WA Premier Mark McGowan. Photo: AAP

“We don’t need rash decision-making on the basis of what is happening in NSW,” he said.

“There is an Australia outside of NSW. Just because the NSW government has made a mess of it doesn’t mean the rest of us should suffer.”

The latest fracturing on the Doherty modelling prompted a frustrated reply from Mr Morrison, who told his own press conference that premiers had already signed up it.

“The national plan we have developed and agreed is our pathway to living with this virus. That is our goal, to live with this virus, not to live in fear of it,” he said.

“Once you get to 70 per cent of your country that is eligible for the vaccine and 80 per cent, the plan sets out that we have to move forward. We cannot hold back.”

Queensland and WA have, by far, the lowest vaccination rates in the country, and well below the national average.

In NSW and the ACT, 59 and 59.2 per cent of people respectively have received a first dose, while second-dose rates are at 31.5 and 36.2 per cent.

In contrast, Queensland first-dose rate is only 46.6 per cent, and just 27.9 per cent have a second dose. In WA, those rates are 45.9 and 27.2 per cent.

Mr Morrison claimed there would be people trying to “undermine confidence” in the reopening plan, but declined to name anyone.

“Our goal must be to help people overcome those fears and not give in to them. Because this cannot go on forever, this is not a sustainable way to live in this country, without those freedoms that we all cherish,” he said.

Mr Morrison redoubled his newly-sharpened rhetoric on Australians needing to be prepared for rising case numbers, once vaccination rates are high and COVID restrictions are relaxed. The Doherty modelling sets out that “low-level” rules like crowd limits and capacity densities will remain into the future.

“We must ensure that our public health systems are ready for the increase in the number of cases that will occur,” the PM said.

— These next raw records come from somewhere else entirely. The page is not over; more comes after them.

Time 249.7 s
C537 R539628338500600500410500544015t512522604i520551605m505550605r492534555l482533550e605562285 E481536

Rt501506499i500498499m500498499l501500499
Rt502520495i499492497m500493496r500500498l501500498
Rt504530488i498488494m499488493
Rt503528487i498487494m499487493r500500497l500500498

“We must adjust our mindset. Cases will not be the issue once we get above 70 per cent. Dealing with serious illness, hospitalisation, ICU capabilities, our ability to respond in those circumstances, that will be our goal. And we will live with this virus as we live with other infectious diseases.”

Mr Morrison has previously called for Australians to come out from “under the Doona” of COVID rules. On Monday, he said the nation could not “stay in the cave forever”.

“This groundhog day has to end, and it will end when we start getting to 70 per cent and 80 per cent,” he said.

When asked if Australians who chose not to be vaccinated were “on their own”, Mr Morrison said all people would be protected by high vaccine rates.

“Whether they choose to do that and thereby take on the greater risks of not being vaccinated, then that is also a choice they’re making,” he said.